Рассматривая приведенную часть философии Декарта, Шестов не учитывает, что французский ученый жил в то время, когда с одной стороны, действительно мог опасаться «участи Галилея», а с другой — будучи «сыном времени», не мог отказаться от мысли о существовании Бога, а лишь выводил его «за скобки» своих открытий.
В качестве примера ученого, «уклонившегося» от властного «духа времени», требовавшего ясных и отчетливых суждений, Шестов приводит заявление младшего современника Декарта — Паскаля, «одного из замечательных представителей научной мысли своей эпохи». Шестов солидаризируется с мнением Паскаля о том, что «ясность и отчетливость убивают истину».
Обратив внимание читателя на философию Паскаля, Шестов всё же утверждает, что «выразителем единого Общего Духа, о котором рассказывал Гегель», был Декарт. «И, стало быть, — пишет Шестов, — если под истиной разуметь то, что выдерживает испытание веков, — истина была у Декарта».

Шестов, утверждая, что современная философия не может обойтись без сомнительных предпосылок, пытается доказать, что легенды и мифы для нее являются столь же необходимыми, как упомянутые предпосылки.
Шестов указывает на существование двух мифов о создании человека.
Согласно Библии, Бог создал человека по своему образу и подобию и, создавши, «благословил его». В этом, считает Шестов, «сущность библейской философии».

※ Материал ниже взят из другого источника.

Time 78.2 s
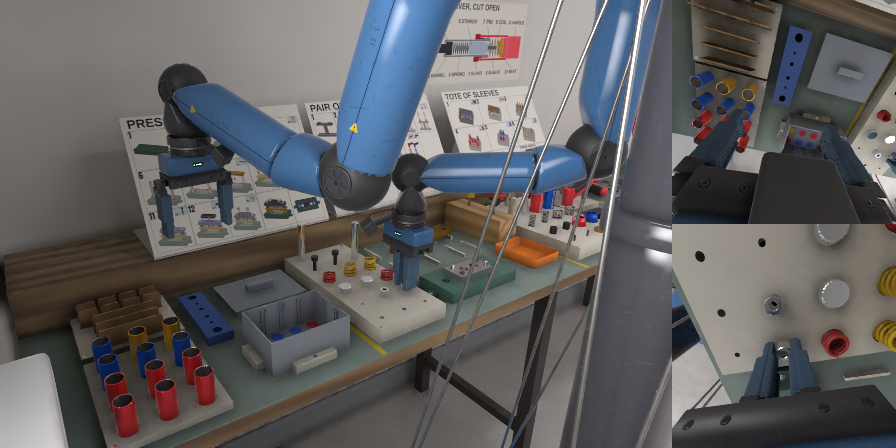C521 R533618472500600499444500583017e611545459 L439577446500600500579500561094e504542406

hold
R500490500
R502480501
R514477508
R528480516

Другой миф — эллинский — лежит, по мнению Шестова, «в основании всех почти древних философских истин и ... в замаскированном виде ... принят целиком и новейшей рационалистической философией». Шестов напоминает, что, согласно древнегреческим философам Анексимандру и Плотину, отдельные вещи и особенно разумные живые существа — люди, появившись на свет, т.е. отделившись от единого всеобщего логоса и перейдя к индивидуальному бытию, совершили величайшее преступление и поэтому обречены смерти. Таким образом, отмечает Шестов, согласно этому мифу, человек создан не по воле Бога, а вопреки его воле — и потому индивидуальная жизнь таит в себе «угрозу величайшего наказания — смерти».
Шестов полагает, что современная философия учит людей тому же, что и Анексимандр, а введенное Гегелем понятие Общего Духа (Шестов использует прописные буквы) только повторяет эллинскую легенду, «придуманную даже не греками»: «Она занесена в эллинский мир с Востока — родины всех легенд и мифов, которыми жил и живет, но которые не хочет признавать Запад».

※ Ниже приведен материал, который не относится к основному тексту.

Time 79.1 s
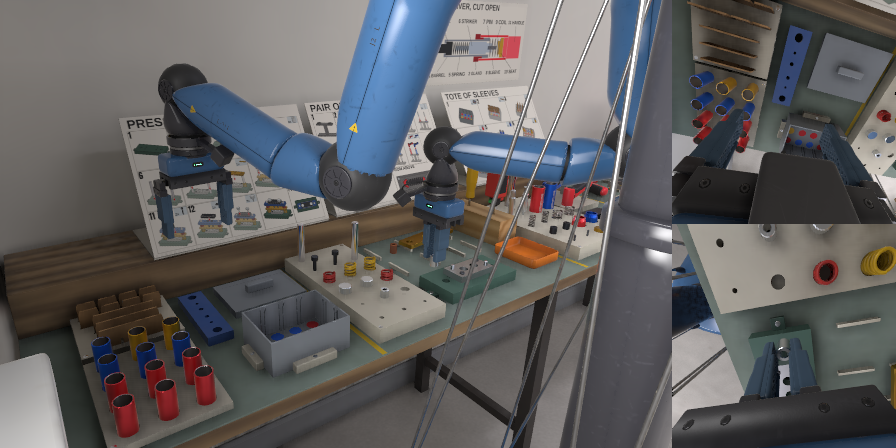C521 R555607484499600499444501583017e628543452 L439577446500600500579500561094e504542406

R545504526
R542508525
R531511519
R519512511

Шестов подвергает анализу основы современной философии и делает вывод, что, исходя из «эллинского мифа», невозможно не прийти к выводу о том, что «сам библейский Бог, о котором рассказывается, что Он по своему образу и подобию создал человека, есть миф и лживое измышление».
Итак, Шестов сводит все противоречия между библейской философией и современной философией к противоречиям между двумя мифами. На мой взгляд, тут всё сложнее. Так, философия Гегеля с его концепцией Общего Духа стоит гораздо ближе к «библейскому мифу», чем это представляется Шестову, — это, скорее, современная интерпретация мифа с учетом новых данных. Очевидно, Шестову было трудно отождествить гегелевский Общий Дух с библейским Богом.

Что же касается Спинозы, то самым большим его достижением, по мнению Шестова, был вывод, в котором «заключено не суждение, а приговор — смертный, роковой, последний»: «Воля и разум Бога имеют столько же общего с волей и разумом человека, сколько созвездие Пса с псом, лающим животным».
Шестов восхищен смелостью Спинозы, заявившим свою позицию в век, когда погиб на костре Джордано Бруно, когда провел большую часть жизни в тюрьмах Кампанелла, когда подвергся преследованиям Галилей. Все эти люди, включая Спинозу, были истинными детьми своего времени. Шестов полагает, что их главной задачей было «во что бы то ни стало изгнать, выкорчевать, с корнем вырвать из жизни тайну и таинственность. Тайна — тьма, тайна — самый страшный враг человечества».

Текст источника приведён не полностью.